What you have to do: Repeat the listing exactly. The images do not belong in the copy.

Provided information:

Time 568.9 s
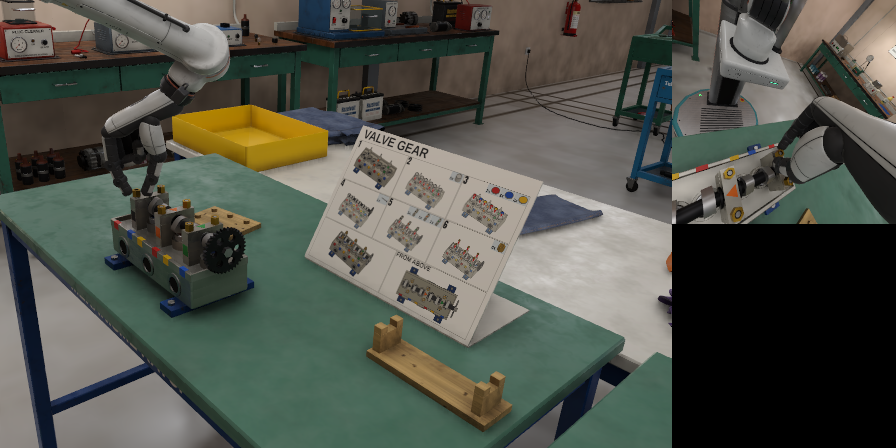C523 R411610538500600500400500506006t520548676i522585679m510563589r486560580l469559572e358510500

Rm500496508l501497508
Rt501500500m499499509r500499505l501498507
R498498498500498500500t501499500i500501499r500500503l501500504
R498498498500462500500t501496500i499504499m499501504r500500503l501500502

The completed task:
Time 568.9 s
C523 R411610538500600500400500506006t520548676i522585679m510563589r486560580l469559572e358510500

Rm500496508l501497508
Rt501500500m499499509r500499505l501498507
R498498498500498500500t501499500i500501499r500500503l501500504
R498498498500462500500t501496500i499504499m499501504r500500503l501500502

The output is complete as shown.